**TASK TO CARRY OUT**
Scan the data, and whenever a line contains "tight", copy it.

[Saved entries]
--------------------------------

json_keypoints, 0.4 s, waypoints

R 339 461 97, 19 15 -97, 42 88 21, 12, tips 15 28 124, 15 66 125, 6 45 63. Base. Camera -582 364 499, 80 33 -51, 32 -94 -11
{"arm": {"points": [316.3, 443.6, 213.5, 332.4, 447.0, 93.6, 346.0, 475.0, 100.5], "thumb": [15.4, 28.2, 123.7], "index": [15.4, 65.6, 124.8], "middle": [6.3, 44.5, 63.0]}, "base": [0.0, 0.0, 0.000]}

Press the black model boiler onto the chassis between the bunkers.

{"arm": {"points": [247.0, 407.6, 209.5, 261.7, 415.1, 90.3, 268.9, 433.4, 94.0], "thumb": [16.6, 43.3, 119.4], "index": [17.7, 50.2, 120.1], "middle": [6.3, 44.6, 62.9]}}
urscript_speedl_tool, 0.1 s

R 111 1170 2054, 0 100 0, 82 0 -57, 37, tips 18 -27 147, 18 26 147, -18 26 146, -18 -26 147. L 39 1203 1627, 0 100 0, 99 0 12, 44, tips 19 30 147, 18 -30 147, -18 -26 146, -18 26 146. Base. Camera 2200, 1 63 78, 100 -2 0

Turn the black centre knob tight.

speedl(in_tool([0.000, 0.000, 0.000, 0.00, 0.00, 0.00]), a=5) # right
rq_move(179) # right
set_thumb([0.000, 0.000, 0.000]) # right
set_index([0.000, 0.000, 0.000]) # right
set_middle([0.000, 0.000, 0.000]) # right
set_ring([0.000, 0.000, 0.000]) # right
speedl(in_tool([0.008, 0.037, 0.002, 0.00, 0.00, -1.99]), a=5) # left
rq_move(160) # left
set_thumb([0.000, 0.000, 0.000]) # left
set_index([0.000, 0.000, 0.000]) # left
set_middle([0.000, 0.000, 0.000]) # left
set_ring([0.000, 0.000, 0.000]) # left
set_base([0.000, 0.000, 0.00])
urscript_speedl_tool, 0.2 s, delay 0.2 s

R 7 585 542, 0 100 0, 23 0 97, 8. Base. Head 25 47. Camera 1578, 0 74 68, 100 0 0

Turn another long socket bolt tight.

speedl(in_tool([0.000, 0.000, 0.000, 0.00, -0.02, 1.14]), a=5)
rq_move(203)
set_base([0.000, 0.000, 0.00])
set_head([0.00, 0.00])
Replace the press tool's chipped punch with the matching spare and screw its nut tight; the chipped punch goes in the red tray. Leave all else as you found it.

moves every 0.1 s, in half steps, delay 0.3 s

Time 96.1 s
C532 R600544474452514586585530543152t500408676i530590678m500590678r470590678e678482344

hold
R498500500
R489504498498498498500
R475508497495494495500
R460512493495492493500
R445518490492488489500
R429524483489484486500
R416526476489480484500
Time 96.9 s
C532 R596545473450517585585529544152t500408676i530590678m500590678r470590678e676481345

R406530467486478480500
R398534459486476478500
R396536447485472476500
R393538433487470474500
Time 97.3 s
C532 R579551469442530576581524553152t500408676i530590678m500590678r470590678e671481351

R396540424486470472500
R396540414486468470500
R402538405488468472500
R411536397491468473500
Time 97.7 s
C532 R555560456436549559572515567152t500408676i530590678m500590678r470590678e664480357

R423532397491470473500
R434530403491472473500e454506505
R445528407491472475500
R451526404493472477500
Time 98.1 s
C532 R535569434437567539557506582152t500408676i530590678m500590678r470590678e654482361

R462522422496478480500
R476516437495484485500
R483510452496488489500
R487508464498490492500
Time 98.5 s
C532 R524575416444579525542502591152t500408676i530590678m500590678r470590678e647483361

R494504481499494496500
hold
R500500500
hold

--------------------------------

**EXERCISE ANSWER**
Turn the black centre knob tight.
Turn another long socket bolt tight.
Replace the press tool's chipped punch with the matching spare and screw its nut tight; the chipped punch goes in the red tray. Leave all else as you found it.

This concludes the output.